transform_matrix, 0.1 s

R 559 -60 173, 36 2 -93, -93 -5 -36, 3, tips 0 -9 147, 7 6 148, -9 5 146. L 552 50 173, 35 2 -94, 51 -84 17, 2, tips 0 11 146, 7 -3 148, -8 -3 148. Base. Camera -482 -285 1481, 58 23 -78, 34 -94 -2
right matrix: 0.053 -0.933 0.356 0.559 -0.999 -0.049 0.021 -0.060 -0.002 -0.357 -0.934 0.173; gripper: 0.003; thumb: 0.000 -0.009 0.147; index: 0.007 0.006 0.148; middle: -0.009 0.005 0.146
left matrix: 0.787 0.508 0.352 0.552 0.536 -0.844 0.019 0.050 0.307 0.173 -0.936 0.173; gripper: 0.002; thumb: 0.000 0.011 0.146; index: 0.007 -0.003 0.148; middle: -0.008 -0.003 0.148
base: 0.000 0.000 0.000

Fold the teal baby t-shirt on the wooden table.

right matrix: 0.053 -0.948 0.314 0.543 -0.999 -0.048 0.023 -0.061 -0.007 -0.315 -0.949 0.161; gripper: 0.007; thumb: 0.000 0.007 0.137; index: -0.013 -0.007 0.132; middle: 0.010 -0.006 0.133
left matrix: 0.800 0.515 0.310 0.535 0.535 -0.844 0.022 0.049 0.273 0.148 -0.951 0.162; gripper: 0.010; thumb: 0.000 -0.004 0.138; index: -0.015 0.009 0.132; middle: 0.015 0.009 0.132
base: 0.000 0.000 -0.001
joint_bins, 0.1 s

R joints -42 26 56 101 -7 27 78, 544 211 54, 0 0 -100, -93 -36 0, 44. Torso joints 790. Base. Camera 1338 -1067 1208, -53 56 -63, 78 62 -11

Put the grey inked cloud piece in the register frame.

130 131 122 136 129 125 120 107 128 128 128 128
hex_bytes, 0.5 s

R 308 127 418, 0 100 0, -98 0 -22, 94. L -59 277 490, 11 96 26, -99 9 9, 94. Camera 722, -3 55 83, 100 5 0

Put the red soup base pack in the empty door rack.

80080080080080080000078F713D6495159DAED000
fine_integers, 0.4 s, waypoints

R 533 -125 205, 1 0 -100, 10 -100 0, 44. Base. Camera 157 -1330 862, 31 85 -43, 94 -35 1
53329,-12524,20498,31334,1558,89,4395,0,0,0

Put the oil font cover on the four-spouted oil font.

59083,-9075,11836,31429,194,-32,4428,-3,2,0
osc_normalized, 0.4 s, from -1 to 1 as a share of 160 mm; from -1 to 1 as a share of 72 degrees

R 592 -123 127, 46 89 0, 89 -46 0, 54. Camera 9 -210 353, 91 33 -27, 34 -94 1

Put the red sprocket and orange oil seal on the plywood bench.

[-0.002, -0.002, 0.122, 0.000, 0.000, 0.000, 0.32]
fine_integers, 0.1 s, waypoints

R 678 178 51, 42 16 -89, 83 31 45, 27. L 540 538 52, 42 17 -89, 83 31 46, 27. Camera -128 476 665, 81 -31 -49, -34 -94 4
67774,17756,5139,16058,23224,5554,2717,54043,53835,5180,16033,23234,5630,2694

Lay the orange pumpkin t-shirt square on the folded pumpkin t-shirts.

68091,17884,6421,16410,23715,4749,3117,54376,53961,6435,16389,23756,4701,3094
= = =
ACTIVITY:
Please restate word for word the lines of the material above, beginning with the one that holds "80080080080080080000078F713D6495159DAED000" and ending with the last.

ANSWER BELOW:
80080080080080080000078F713D6495159DAED000
fine_integers, 0.4 s, waypoints

R 533 -125 205, 1 0 -100, 10 -100 0, 44. Base. Camera 157 -1330 862, 31 85 -43, 94 -35 1
53329,-12524,20498,31334,1558,89,4395,0,0,0

Put the oil font cover on the four-spouted oil font.

59083,-9075,11836,31429,194,-32,4428,-3,2,0
osc_normalized, 0.4 s, from -1 to 1 as a share of 160 mm; from -1 to 1 as a share of 72 degrees

R 592 -123 127, 46 89 0, 89 -46 0, 54. Camera 9 -210 353, 91 33 -27, 34 -94 1

Put the red sprocket and orange oil seal on the plywood bench.

[-0.002, -0.002, 0.122, 0.000, 0.000, 0.000, 0.32]
fine_integers, 0.1 s, waypoints

R 678 178 51, 42 16 -89, 83 31 45, 27. L 540 538 52, 42 17 -89, 83 31 46, 27. Camera -128 476 665, 81 -31 -49, -34 -94 4
67774,17756,5139,16058,23224,5554,2717,54043,53835,5180,16033,23234,5630,2694

Lay the orange pumpkin t-shirt square on the folded pumpkin t-shirts.

68091,17884,6421,16410,23715,4749,3117,54376,53961,6435,16389,23756,4701,3094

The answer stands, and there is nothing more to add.